Kepemimpinan yang reaktif dibanding preventif.Kepemimpinan yang lebih sibuk menampilkan konferensi pers daripada membangun mitigasi risiko sebelum bencana terjadi.Kepemimpinan yang kompromis terhadap tekanan politik, investor, dan kepentingan jangka pendek.
Direktur Pusat Studi Kebijakan Publik (PSKP), Dr. Henny Wardani, menyebut situasi ini sebagai:“Bencana struktural yang lahir dari kepemimpinan yang tidak punya keberanian menegakkan aturan.”
Indonesia Tidak Kurang Ahli—Yang Kurang Adalah Kemauan Politik
Indonesia memiliki ahli geologi terbaik, insinyur berkualitas, lembaga riset kuat, dan sistem peringatan dini yang terus membaik. BNPB, BMKG, BIG, dan para akademisi telah memberikan peringatan dan data hampir setiap tahun.
Namun data tidak berarti apa-apa jika pemimpin tidak menggunakannya sebagai dasar kebijakan.
Sebuah laporan investigasi Majalah Gatra merangkum situasi ini:
“Kita bukan bangsa yang tidak tahu. Kita bangsa yang sering kali tidak ingin tahu.”
Pelajaran November 2025: Bencana yang Seharusnya Bisa Dicegah
Pelajaran utama dari November 2025 adalah bahwa bencana di Indonesia bukan hanya fenomena alam, melainkan fenomena politik.
Untuk itu, ada tiga langkah mendesak:
- Pemimpin yang Berbasis Data, Bukan Retorika
Pemimpin daerah dan nasional harus menjadikan kajian risiko sebagai pijakan, bukan formalitas.
- Reformasi Tata Ruang dan Pengawasan
Izin pembangunan harus berbasis risiko lingkungan, bukan transaksi politik-ekonomi.
- Mitigasi Jangka Panjang, Bukan Seremonial
Penguatan drainase, reboisasi, inspeksi infrastruktur, dan penataan ulang ruang publik harus menjadi prioritas nasional.

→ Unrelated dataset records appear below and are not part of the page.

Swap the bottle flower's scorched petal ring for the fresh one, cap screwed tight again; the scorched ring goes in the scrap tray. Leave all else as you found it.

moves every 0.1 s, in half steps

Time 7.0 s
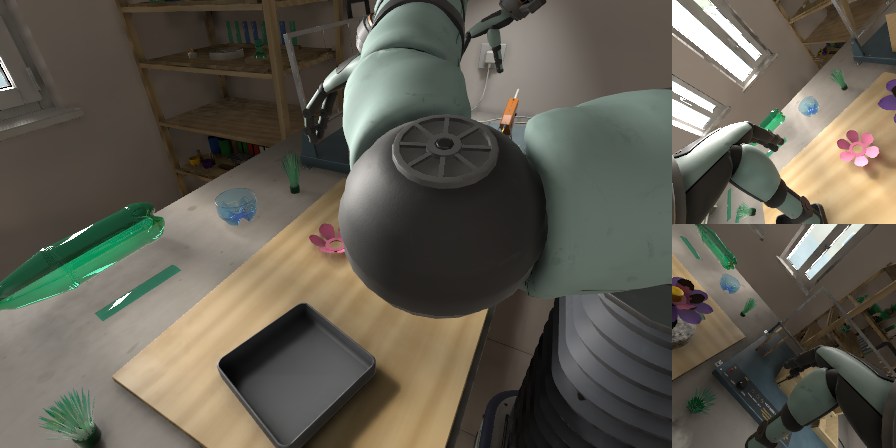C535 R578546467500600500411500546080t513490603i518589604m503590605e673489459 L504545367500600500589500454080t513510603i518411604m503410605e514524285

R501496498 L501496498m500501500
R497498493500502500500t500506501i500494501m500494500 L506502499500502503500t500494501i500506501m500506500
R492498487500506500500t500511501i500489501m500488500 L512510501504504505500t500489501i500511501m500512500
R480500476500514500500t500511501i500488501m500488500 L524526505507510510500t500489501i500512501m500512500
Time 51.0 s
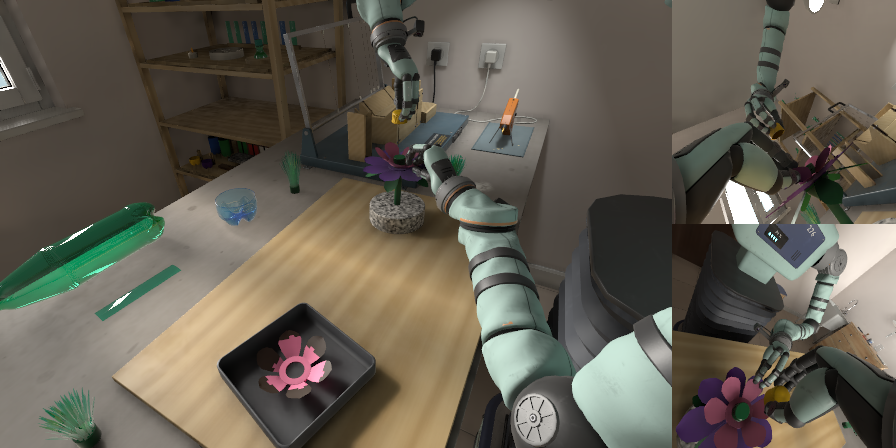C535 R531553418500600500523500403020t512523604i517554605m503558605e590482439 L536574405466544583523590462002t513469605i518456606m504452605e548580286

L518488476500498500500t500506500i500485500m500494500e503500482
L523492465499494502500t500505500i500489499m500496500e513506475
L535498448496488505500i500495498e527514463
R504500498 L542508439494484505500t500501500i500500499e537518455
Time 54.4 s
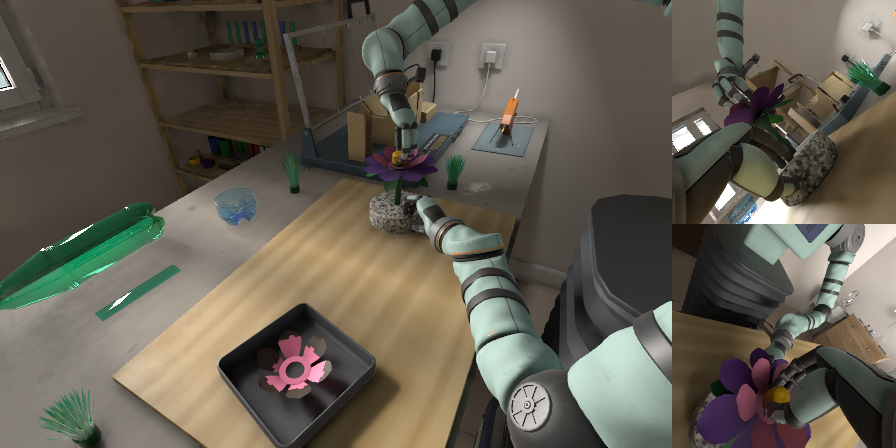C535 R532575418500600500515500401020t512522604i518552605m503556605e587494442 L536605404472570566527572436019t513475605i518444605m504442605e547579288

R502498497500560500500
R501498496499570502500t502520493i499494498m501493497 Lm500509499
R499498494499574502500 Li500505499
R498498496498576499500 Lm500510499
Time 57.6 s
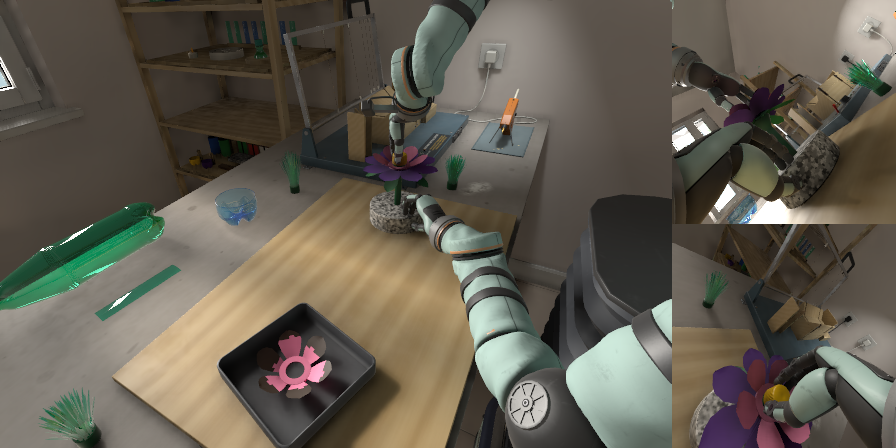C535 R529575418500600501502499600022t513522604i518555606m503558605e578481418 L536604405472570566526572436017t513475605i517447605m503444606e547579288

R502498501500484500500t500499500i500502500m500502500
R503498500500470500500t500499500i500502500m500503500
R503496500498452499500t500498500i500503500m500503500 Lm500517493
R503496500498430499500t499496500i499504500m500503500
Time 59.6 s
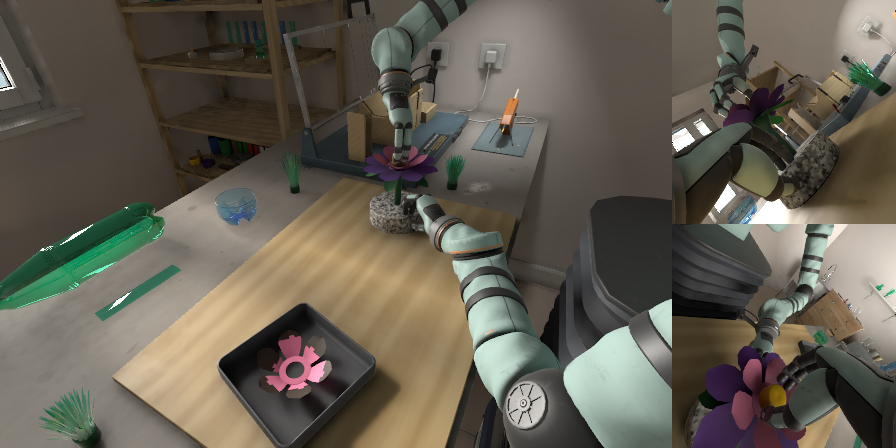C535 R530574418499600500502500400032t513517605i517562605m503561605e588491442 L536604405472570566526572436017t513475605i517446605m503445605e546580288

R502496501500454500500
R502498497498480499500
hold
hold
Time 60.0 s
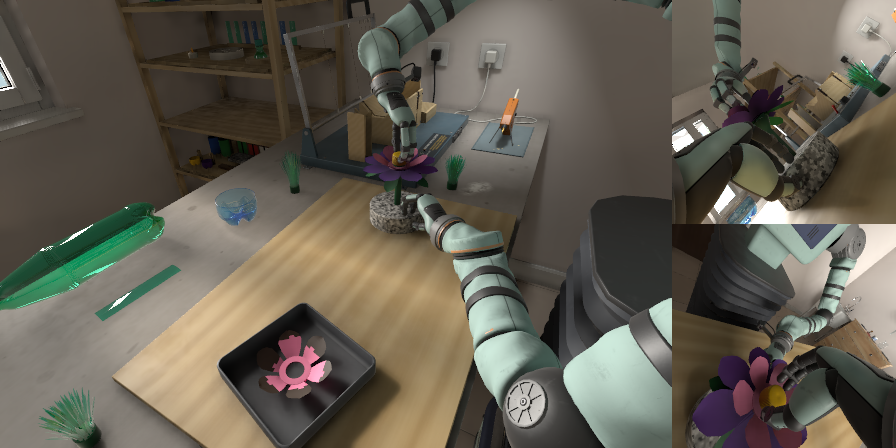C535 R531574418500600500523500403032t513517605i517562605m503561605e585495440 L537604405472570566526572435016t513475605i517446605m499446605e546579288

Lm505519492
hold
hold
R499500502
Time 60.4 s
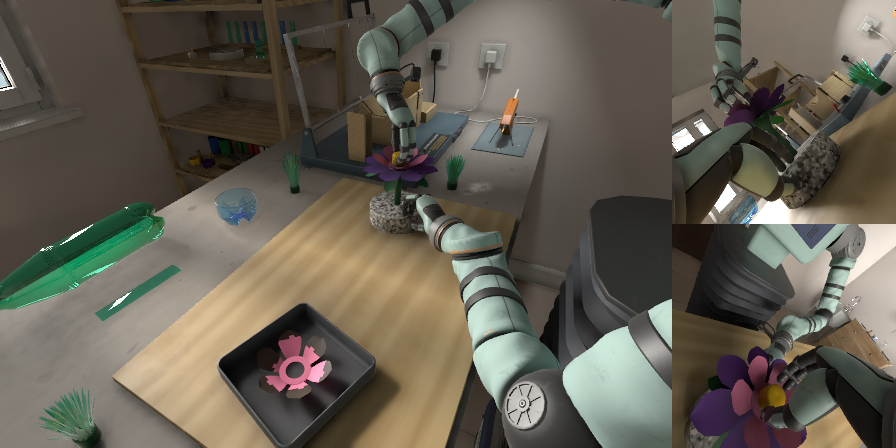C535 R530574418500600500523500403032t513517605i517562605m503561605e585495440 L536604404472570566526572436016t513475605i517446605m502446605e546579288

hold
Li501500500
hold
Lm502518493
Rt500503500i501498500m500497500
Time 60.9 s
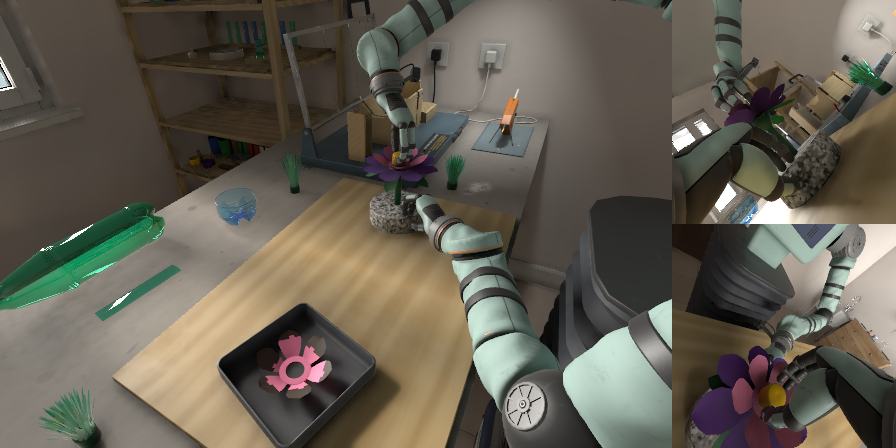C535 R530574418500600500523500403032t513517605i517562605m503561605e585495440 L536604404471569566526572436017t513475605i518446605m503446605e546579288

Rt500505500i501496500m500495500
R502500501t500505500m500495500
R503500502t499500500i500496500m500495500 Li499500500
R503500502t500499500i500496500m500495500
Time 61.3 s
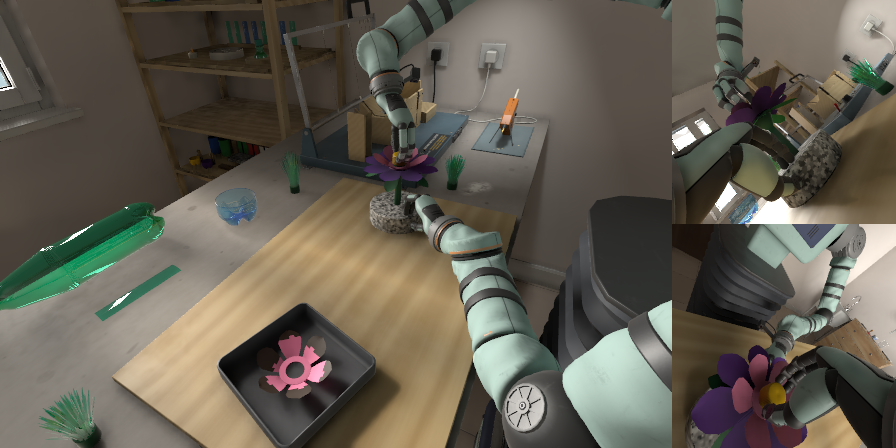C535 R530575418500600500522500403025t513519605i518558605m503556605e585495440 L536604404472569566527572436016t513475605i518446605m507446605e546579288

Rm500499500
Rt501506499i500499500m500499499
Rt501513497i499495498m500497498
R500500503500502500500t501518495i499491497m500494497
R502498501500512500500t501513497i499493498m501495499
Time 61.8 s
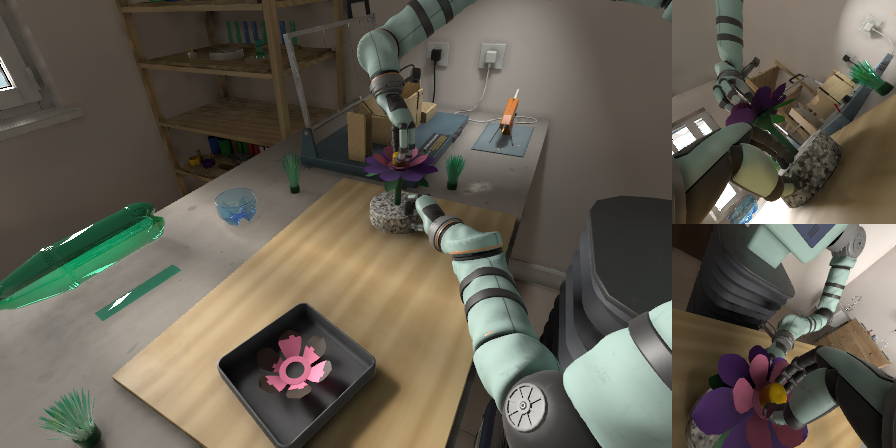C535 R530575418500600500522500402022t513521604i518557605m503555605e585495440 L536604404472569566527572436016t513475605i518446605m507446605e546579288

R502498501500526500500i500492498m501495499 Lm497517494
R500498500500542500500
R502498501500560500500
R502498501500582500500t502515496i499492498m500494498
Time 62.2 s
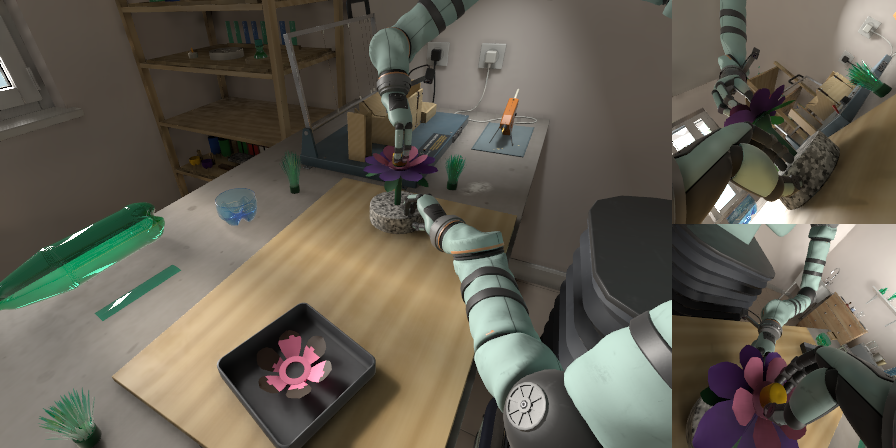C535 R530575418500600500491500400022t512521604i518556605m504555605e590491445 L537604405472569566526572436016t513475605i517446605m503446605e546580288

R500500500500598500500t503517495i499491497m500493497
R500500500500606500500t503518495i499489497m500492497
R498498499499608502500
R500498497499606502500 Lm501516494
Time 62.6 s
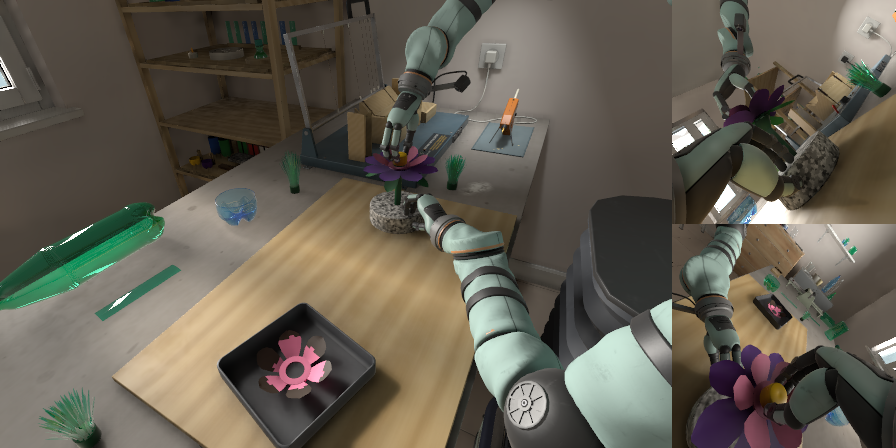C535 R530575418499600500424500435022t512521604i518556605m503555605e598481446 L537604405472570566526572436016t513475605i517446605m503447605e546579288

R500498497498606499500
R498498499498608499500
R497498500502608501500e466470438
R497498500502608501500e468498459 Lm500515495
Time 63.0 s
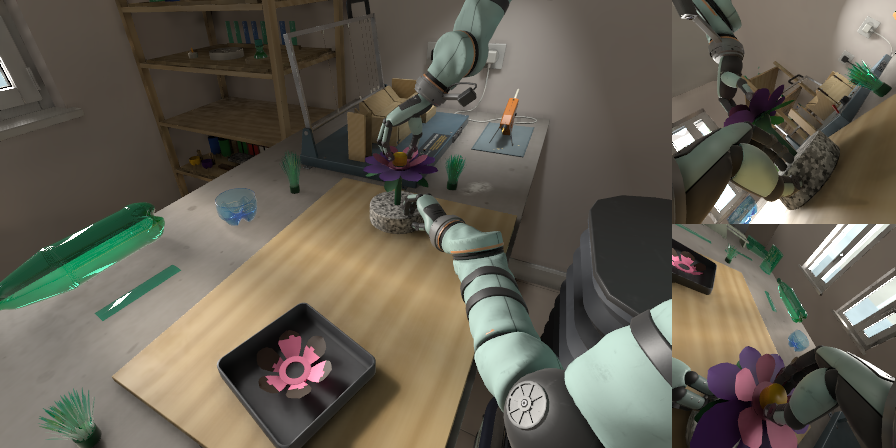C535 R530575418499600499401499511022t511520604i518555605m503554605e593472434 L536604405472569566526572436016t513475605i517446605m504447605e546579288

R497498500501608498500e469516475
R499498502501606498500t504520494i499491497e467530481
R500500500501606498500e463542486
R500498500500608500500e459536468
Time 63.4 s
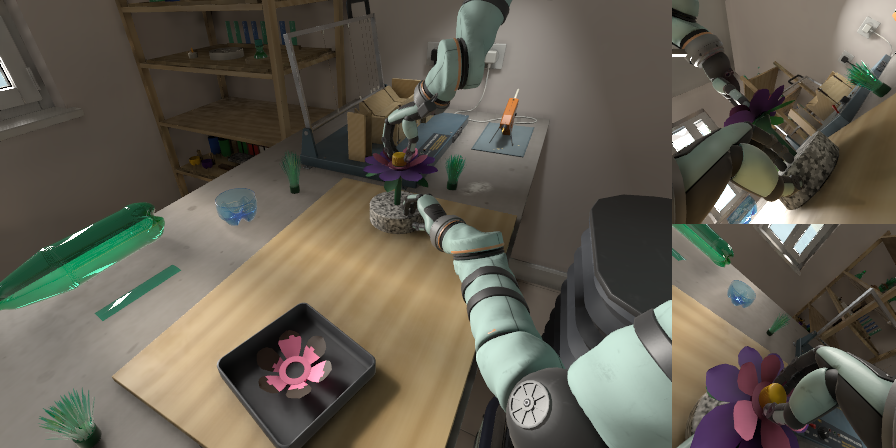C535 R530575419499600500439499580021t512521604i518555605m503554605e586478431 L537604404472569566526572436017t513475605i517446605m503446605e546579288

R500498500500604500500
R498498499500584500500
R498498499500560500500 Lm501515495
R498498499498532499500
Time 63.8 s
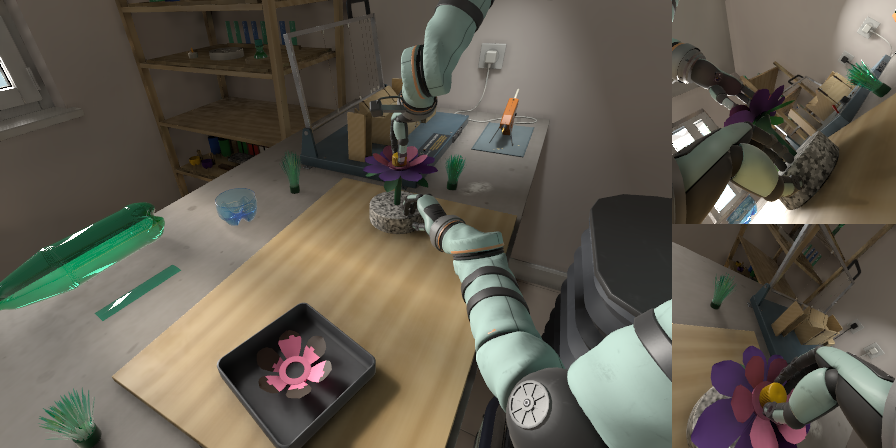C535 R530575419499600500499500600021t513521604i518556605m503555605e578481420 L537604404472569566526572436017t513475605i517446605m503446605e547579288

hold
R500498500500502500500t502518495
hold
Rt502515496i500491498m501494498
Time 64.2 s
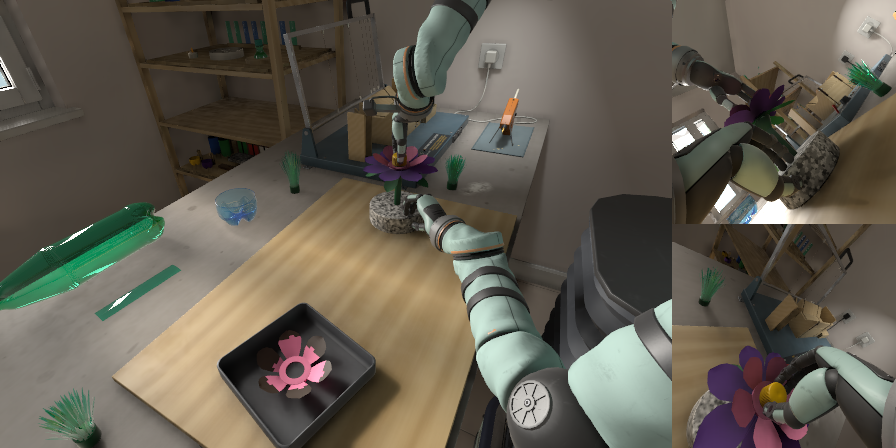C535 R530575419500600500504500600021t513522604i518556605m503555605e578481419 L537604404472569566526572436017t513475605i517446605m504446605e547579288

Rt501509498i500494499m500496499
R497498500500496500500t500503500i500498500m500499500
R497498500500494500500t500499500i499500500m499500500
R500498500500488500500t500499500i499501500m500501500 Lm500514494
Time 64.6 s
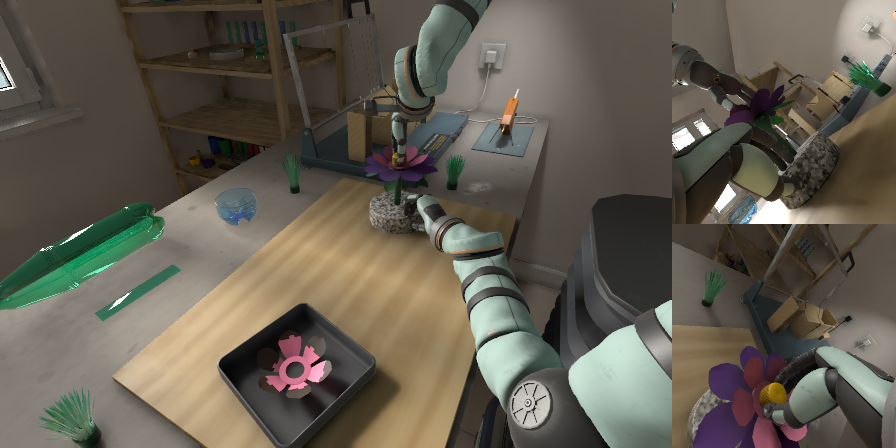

Penutup: Bencana Kepemimpinan Lebih Berbahaya dari Bencana Alam
Alam memang tak bisa dikendalikan, tetapi dampaknya bisa diatur, dicegah, atau diminimalisir.Yang tidak bisa dikendalikan adalah pemimpin yang tidak mau belajar. November 2025 seharusnya menjadi peringatan keras:
“Jika kepemimpinan tidak dibenahi, bencana berikutnya tinggal menunggu waktu.”